16/03/2015 | La hora de África
Sandro Magister
Tiene el más alto número de convertidos a la fe católica. Y tiene también el más alto número de mártires. Como en los albores del cristianismo. Pasado y presente de un continente que tiene cada vez más peso en la Iglesia mundial
Es el continente con el más alto número de convertidos
y de mártires. Pero es también el más descuidado y minusvalorado, por parte de
la vieja cristiandad occidental.
O al menos lo era hasta hace una temporada. Porque desde el momento que la
espada del Islam se ha tornado más feroz y no sólo se cobra víctimas en África,
por encima y por debajo del Sahara, sino que extiende la amenaza a la orilla
norte del Mediterráneo, la atención al catolicismo africano se ha agudizado y
angustiado en todas partes.
No sólo eso. África es la gran sorpresa también en los equilibrios mundiales de
la jerarquía católica. El sínodo del pasado mes de octubre fue la prueba
clamorosa. Partido con marcada impronta eurocéntrica, en primer lugar alemana,
se encontró el camino obstruido por la inesperada resistencia de los obispos
africanos a cualquier cambio de la doctrina y de la praxis en materia de
matrimonio indisoluble y de homosexualidad.
Y todavía más feroz se prevé esta resistencia en la próxima sesión del sínodo,
a juzgar por lo que ha sido anticipado por uno de los cardenales más conocidos,
el guineano Robert Sarah, prefecto de la Congregación para el Culto Divino, en
el libro-entrevista "Dieu ou rien" [Dios o nada], a cargo de Nicolas
Diat y publicado en Francia por Ediciones Fayard:
"La idea de poner al magisterio en una caja bonita, separándolo de la
práctica pastoral – la cual puede evolucionar según las circunstancias, modas y
pasiones – es una forma de herejía, de patología esquizofrénica.
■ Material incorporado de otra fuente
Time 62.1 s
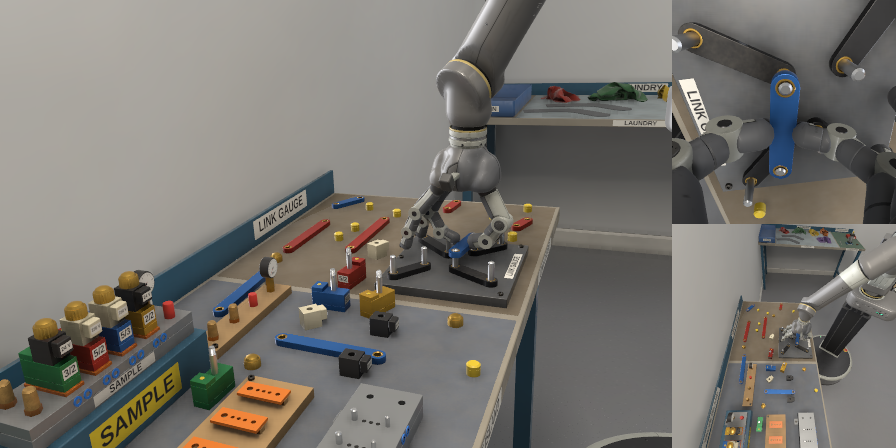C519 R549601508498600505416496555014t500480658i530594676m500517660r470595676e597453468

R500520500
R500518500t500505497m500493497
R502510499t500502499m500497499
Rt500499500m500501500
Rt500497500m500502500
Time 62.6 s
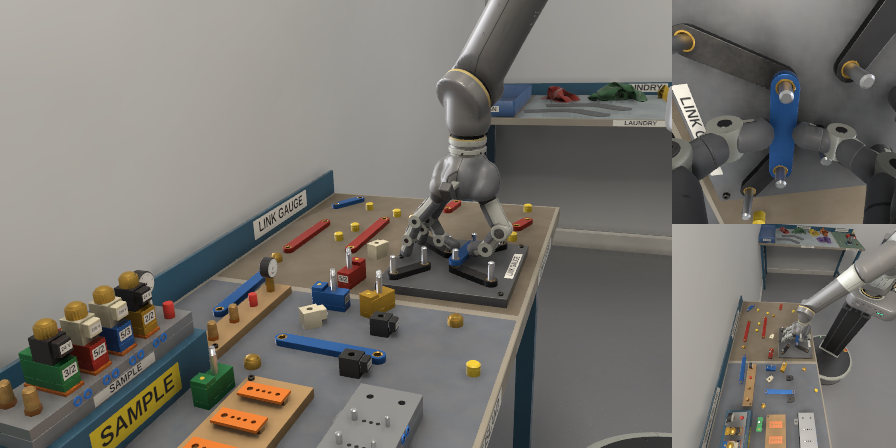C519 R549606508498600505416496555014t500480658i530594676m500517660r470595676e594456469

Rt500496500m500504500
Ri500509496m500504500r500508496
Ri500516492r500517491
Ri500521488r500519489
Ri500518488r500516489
Yo afirmo
solemnemente que la Iglesia de África se opondrá a toda forma de rebelión
contra el magisterio de Cristo y de la Iglesia".
Y también:
"¿Cómo aceptar que los pastores católicos sometan a votación la doctrina,
la ley de Dios y la enseñanza de la Iglesia sobre la homosexualidad y sobre los
divorciados que se han vuelto a casar, como si la Palabra de Dios y el
magisterio debieran ser ratificados y aprobados con el voto de una mayoría? […]
Nadie, ni siquiera el Papa, puede destruir o cambiar la enseñanza de Cristo.
Nadie, ni siquiera el Papa, puede oponer la pastoral a la doctrina. Ello
significaría rebelarse contra Jesucristo y su enseñanza".
El catolicismo africano es considerado joven – y en consecuencia inexperto,
inmaduro – porque creció sólo en el último siglo, de un millón que eran los
católicos al comienzo del siglo XX a casi doscientos millones de hoy.
Pero basta la sangre de los mártires para desmentir esta presunta inmadurez
suya, no menos los veintiún cristianos coptos decapitados "in odium
fidei" por musulmanes en las orillas libias del Mediterráneo:
>
San Milad Saber y sus veinte compañeros
Pero también está el hecho que las raíces cristianas de África son antiguas,
antiquísimas. La orilla africana del Mediterráneo y el valle del Nilo hasta
Etiopía estuvieron entre las primeras líneas de expansión del cristianismo.
Fueron africanos los primeros mártires de los que se han narrado las historias.
Fueron africanos – como Agustín – algunos entre los más grandes Padres y
Doctores de la Iglesia de los primeros siglos.
El artículo que sigue a continuación – publicado en "Il Foglio" del 7
de marzo – ayuda a entender el catolicismo africano de hoy encuadrándolo en su
trasfondo histórico real.
__________
UNA IGLESIA JOVEN Y ANTIQUÍSIMA
por Matteo Matzuzzi
Haría mucho bien “a los cristianos de Europa tomar conciencia que una parte
notable de sus raíces cristianas latinas se encuentra en el sur del
Mediterráneo”, advertía casi proféticamente al comienzo del tercer milenio
Henri Teissier, el entonces obispo de Argelia. También porque, escribía el
historiador francés Claude Lepelley, fallecido hace un mes, “el cristianismo
occidental no nació en Europa, sino en el sur del Mediterráneo”.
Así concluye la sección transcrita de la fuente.